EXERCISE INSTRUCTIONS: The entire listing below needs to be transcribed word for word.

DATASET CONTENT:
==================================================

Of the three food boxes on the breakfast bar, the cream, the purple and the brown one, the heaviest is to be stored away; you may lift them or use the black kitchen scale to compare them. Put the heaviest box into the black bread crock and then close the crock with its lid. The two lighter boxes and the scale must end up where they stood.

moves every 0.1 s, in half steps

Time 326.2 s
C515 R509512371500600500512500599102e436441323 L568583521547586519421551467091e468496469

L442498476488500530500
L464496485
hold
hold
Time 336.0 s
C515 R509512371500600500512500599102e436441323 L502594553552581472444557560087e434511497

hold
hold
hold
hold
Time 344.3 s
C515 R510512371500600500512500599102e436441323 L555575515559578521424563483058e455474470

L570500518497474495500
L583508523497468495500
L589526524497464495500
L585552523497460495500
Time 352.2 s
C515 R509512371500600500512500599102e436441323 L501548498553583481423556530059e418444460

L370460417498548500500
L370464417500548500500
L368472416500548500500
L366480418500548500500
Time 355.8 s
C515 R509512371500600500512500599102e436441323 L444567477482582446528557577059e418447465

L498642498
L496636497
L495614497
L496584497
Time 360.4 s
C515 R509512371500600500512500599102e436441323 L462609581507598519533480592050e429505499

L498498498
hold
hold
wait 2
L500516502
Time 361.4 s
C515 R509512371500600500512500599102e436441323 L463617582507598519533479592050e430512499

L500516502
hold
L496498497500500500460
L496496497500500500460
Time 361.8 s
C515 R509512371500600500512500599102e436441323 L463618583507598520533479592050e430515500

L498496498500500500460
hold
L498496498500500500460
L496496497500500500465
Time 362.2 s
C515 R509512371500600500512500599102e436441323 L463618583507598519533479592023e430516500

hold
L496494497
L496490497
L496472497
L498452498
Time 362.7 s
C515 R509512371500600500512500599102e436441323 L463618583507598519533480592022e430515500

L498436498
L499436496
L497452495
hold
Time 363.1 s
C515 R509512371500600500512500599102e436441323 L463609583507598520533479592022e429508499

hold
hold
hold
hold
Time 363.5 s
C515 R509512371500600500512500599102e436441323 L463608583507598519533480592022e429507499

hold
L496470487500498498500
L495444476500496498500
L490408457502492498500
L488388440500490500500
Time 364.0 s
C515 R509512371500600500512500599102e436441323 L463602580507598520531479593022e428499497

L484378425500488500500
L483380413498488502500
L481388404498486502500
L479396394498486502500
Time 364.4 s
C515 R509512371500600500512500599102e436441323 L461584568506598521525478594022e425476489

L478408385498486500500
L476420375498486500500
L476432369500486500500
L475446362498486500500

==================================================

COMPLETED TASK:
Of the three food boxes on the breakfast bar, the cream, the purple and the brown one, the heaviest is to be stored away; you may lift them or use the black kitchen scale to compare them. Put the heaviest box into the black bread crock and then close the crock with its lid. The two lighter boxes and the scale must end up where they stood.

moves every 0.1 s, in half steps

Time 326.2 s
C515 R509512371500600500512500599102e436441323 L568583521547586519421551467091e468496469

L442498476488500530500
L464496485
hold
hold
Time 336.0 s
C515 R509512371500600500512500599102e436441323 L502594553552581472444557560087e434511497

hold
hold
hold
hold
Time 344.3 s
C515 R510512371500600500512500599102e436441323 L555575515559578521424563483058e455474470

L570500518497474495500
L583508523497468495500
L589526524497464495500
L585552523497460495500
Time 352.2 s
C515 R509512371500600500512500599102e436441323 L501548498553583481423556530059e418444460

L370460417498548500500
L370464417500548500500
L368472416500548500500
L366480418500548500500
Time 355.8 s
C515 R509512371500600500512500599102e436441323 L444567477482582446528557577059e418447465

L498642498
L496636497
L495614497
L496584497
Time 360.4 s
C515 R509512371500600500512500599102e436441323 L462609581507598519533480592050e429505499

L498498498
hold
hold
wait 2
L500516502
Time 361.4 s
C515 R509512371500600500512500599102e436441323 L463617582507598519533479592050e430512499

L500516502
hold
L496498497500500500460
L496496497500500500460
Time 361.8 s
C515 R509512371500600500512500599102e436441323 L463618583507598520533479592050e430515500

L498496498500500500460
hold
L498496498500500500460
L496496497500500500465
Time 362.2 s
C515 R509512371500600500512500599102e436441323 L463618583507598519533479592023e430516500

hold
L496494497
L496490497
L496472497
L498452498
Time 362.7 s
C515 R509512371500600500512500599102e436441323 L463618583507598519533480592022e430515500

L498436498
L499436496
L497452495
hold
Time 363.1 s
C515 R509512371500600500512500599102e436441323 L463609583507598520533479592022e429508499

hold
hold
hold
hold
Time 363.5 s
C515 R509512371500600500512500599102e436441323 L463608583507598519533480592022e429507499

hold
L496470487500498498500
L495444476500496498500
L490408457502492498500
L488388440500490500500
Time 364.0 s
C515 R509512371500600500512500599102e436441323 L463602580507598520531479593022e428499497

L484378425500488500500
L483380413498488502500
L481388404498486502500
L479396394498486502500
Time 364.4 s
C515 R509512371500600500512500599102e436441323 L461584568506598521525478594022e425476489

L478408385498486500500
L476420375498486500500
L476432369500486500500
L475446362498486500500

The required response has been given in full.